If we cannot trust the Academy edition transcription of the notes, for instance, or if we are not sure how accurately these notes reflect what Kant said in the classroom or in what semester he said them, then we are hard pressed to make much use of the notes at all.


The first question is the most straight-forward and can be addressed below; the others require separate pages on the reliability and dating of the notes.

The Academy edition (or translations based on it) is generally one’s only access to these notes (but see the lists of published and still unpublished notes).
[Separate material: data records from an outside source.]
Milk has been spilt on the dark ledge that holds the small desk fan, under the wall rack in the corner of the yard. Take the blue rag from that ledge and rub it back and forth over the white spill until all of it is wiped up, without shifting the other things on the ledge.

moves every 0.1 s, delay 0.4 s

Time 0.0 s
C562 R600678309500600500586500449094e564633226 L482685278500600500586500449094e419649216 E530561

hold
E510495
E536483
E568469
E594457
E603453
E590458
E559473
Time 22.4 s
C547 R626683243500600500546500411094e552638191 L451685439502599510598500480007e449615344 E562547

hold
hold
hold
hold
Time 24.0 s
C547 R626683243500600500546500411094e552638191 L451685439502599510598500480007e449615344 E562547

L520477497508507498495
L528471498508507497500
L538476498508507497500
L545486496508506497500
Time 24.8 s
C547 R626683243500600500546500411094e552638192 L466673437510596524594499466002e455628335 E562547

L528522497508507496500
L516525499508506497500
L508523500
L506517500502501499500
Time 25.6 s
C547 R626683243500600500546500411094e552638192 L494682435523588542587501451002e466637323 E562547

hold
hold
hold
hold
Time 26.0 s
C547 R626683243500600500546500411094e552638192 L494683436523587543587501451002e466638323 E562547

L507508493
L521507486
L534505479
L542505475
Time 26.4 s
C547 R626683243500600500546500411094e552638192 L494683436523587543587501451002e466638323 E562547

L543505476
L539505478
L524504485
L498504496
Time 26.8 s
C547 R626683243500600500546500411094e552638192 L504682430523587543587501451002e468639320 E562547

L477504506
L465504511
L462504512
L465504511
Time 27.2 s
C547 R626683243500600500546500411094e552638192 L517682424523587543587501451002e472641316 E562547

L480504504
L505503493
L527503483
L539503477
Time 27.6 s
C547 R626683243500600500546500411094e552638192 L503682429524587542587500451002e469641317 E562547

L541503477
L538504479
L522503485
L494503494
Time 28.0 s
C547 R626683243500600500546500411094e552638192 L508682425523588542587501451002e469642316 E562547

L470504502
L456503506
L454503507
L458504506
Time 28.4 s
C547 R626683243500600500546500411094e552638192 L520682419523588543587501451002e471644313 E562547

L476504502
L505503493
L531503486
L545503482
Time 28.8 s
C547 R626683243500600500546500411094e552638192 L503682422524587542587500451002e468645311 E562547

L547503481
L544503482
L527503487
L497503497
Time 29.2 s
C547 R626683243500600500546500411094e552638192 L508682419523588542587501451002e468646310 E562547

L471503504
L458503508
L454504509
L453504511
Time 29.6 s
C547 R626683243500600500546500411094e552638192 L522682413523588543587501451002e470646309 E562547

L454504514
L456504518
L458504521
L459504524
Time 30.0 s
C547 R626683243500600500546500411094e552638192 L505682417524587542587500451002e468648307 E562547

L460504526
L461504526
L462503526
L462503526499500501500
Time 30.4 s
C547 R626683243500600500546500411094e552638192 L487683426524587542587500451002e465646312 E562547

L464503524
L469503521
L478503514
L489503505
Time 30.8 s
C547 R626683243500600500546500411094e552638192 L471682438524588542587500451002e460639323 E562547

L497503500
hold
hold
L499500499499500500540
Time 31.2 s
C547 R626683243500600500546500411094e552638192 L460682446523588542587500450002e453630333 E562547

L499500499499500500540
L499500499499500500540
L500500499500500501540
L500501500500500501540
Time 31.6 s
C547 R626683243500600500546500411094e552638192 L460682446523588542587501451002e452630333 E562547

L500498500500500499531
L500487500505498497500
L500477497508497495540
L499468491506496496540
As regards the reliability of its transcriptions, we need to distinguish between those volumes prepared by the late editor, Gerhard Lehmann (namely, vols. 24, 27, 28, and 29) and the more recent work by Reinhard Brandt and Werner Stark.[9] The latter is a model of careful and well considered scholarship; the former is more problematic. The Academy volumes prepared by Lehmann are reliable insofar as they do not grossly misrepresent what can be found in the manuscripts, and reading these volumes will provide a rough sense of what is actually in the notes. Unfortunately, there are so many errors in transcription and presentation that a detailed use of the notes is often problematic — see the discussions of the individual sets of notes (here the metaphysics notes have received the most detailed treatment).[10]


Descriptions of the Notes

In a world without limits of time or space, one might expect a more thorough description of each of the manuscripts than is provided in the lists of disciplines above. What is found instead is work-to-date — already too detailed for the tastes and needs of many, but still suffering from important gaps.

Descriptions of the notes are grouped by discipline (Anthropology, Encyclopedia, etc.) and ordered alphabetically within each discipline. Please consult the Composite List for an overview of all the manuscripts, or click on one of the disciplines (above) for a list of the notes in that discipline.

Each manuscript is given an entry with the following kinds of information (when available or appropriate):

  (1) Other names or designations of the manuscript used by previous scholars (knowing this is critical when making use of older literature; these have been collected into a list of Variant Names);

  (2) A physical description and history of the manuscript (what it looks like, where it came from);

  (3) Information on its location (either present, or the last known location — giving the city, the library or archive, and the cataloging signature when appropriate), as well as the location of copies or films that we know about;

  (4) Publication information (transcriptions as well as translations — here the bibliography must be consulted for a full citation);

  (5) Dating (the best guess of current scholarship on when the source lecture occurred); and

  (6) Contents (which topics are covered in the notes, as well as their completeness, and whether the manuscript is ancestrally related to other notes).

In the overview tables of the various sets of notes, a publication of a set of notes is listed as a “fragment” whenever it includes only a minor portion of the available manuscript; it makes no claims as to the extent of the manuscript itself (some manuscripts appear to cover the semester material quite thoroughly; others are quite brief) or of the available text (in the case of reprints and translations).